Anthropic has signed a $1.8 billion computing deal with Akamai Technologies spanning seven years, according to Bloomberg. The deal gives Anthropic access to Akamai’s distributed infrastructure across 4,300 locations in 700 cities and 130 countries for AI inference workloads. Akamai stock surged 20% on the announcement.
What the Deal Covers
Akamai CEO Tom Leighton confirmed the commitment in the company’s Q1 earnings press release on Thursday, describing the customer as a “leading frontier model provider” without naming Anthropic directly. Bloomberg identified the provider as Anthropic, citing people familiar with the matter.
“We operate the world’s most distributed platform, and we have our infrastructure in 4,300 places, 700 cities in 130 countries,” Leighton told CNBC. “Now we’re using it to support AI so our customers, agents and AI apps can run right near their users, and the data provide a much faster experience.”
Akamai’s cloud infrastructure revenue grew 40% year over year to $95 million in Q1, according to CNBC. Total quarterly revenue rose 6% to over $1 billion. The company projected Q2 revenue between $1.08 billion and $1.1 billion.
Third Major Infrastructure Deal in Two Weeks
The Akamai commitment marks Anthropic’s third major infrastructure deal disclosed this month. On May 7, Anthropic confirmed a partnership with SpaceX to use all compute capacity at the Colossus 1 data center, a 300MW facility with 220,000 GPUs. That same day, reporting confirmed Anthropic had committed to spending $200 billion on Google Cloud services and TPU capacity over five years.
The Akamai deal serves a different function than the SpaceX and Google commitments. Where Colossus and Google Cloud provide raw training and large-scale inference compute, Akamai’s distributed edge network positions Claude inference closer to end users globally. Akamai CTO Robert Blumofe told CNBC last week that the company already operates an AI inference cloud and plans to expand further.

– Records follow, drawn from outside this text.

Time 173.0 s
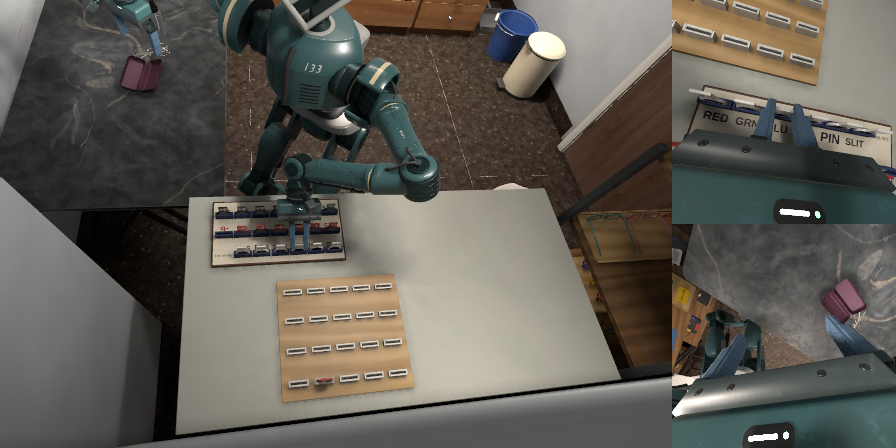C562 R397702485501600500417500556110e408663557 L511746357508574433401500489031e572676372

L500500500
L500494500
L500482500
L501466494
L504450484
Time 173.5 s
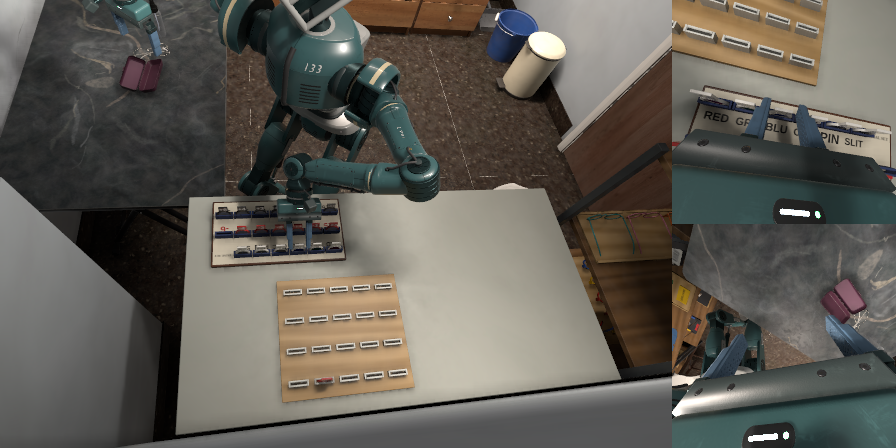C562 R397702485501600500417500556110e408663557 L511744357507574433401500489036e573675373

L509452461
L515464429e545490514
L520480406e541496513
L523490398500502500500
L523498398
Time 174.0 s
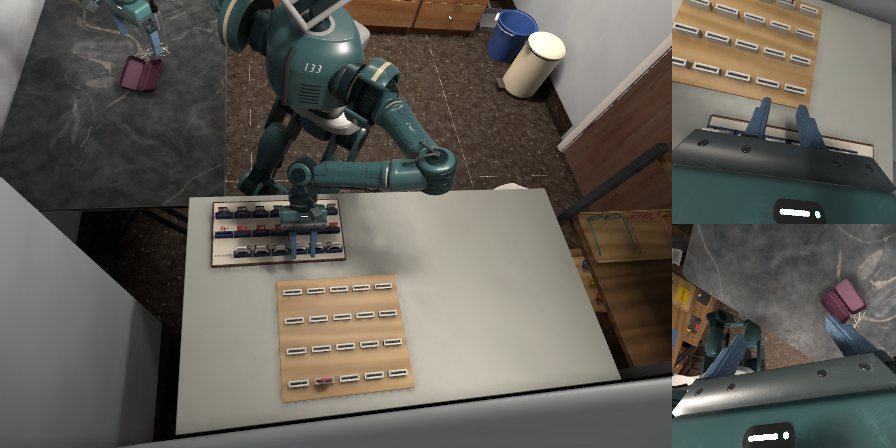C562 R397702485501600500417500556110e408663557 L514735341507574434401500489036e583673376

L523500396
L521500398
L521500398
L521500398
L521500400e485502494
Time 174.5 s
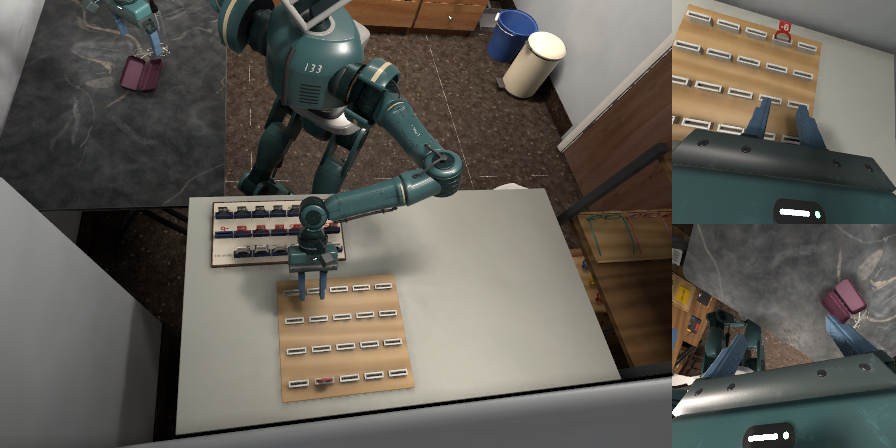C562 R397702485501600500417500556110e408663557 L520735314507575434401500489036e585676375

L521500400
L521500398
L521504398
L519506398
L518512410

Why Edge Compute Matters for Agents
Latency is a binding constraint for autonomous agents that execute multi-step workflows. An agent running a 15-step task accumulates round-trip delays on every inference call. Distributing inference to 130 countries reduces that overhead for enterprise customers operating globally.
“I think we’ve been undervalued for a while, and investors have been looking for some real validation that our different approach is going to pay off,” Leighton told CNBC. “We’re going to be in a great position to enable and secure the new AI economy.”
Anthropic’s Compute Appetite
Combined, Anthropic’s disclosed infrastructure commitments now exceed $200 billion across Google Cloud, SpaceX, and Akamai. The company is also reportedly exploring a $50 billion fundraising round that could value it near $1 trillion, according to the Financial Times. Much of that capital would fund further compute expansion.
For Akamai, the deal validates a strategic pivot from content delivery into AI infrastructure. Shares are now up 65% over the past 12 months.